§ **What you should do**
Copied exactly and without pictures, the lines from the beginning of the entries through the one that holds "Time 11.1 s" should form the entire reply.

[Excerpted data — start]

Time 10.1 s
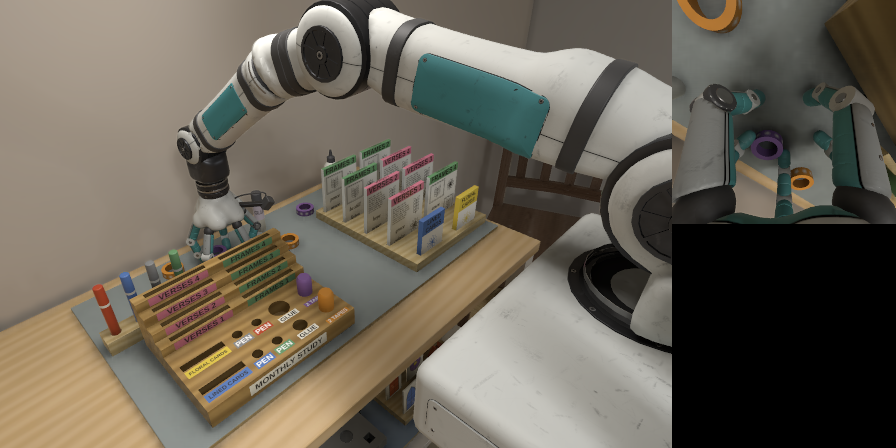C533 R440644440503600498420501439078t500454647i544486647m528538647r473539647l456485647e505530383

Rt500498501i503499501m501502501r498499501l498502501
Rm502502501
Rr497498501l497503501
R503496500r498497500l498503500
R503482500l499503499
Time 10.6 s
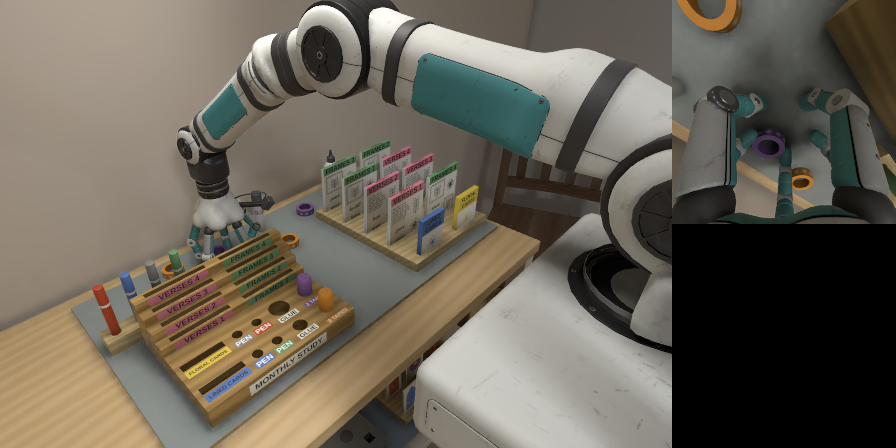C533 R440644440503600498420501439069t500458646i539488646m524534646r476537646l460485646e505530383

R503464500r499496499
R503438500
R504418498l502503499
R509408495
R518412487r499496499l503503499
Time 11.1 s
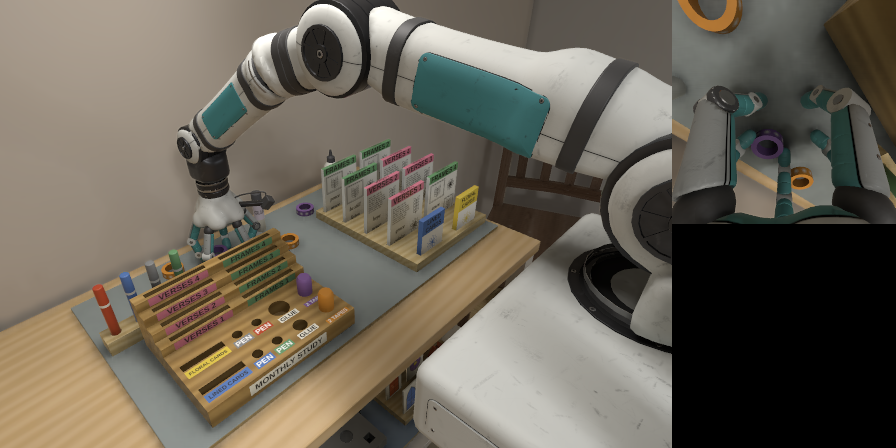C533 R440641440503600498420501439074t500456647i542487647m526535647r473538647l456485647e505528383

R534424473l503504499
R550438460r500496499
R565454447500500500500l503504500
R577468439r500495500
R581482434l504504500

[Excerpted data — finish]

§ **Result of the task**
Time 10.1 s
C533 R440644440503600498420501439078t500454647i544486647m528538647r473539647l456485647e505530383

Rt500498501i503499501m501502501r498499501l498502501
Rm502502501
Rr497498501l497503501
R503496500r498497500l498503500
R503482500l499503499
Time 10.6 s
C533 R440644440503600498420501439069t500458646i539488646m524534646r476537646l460485646e505530383

R503464500r499496499
R503438500
R504418498l502503499
R509408495
R518412487r499496499l503503499
Time 11.1 s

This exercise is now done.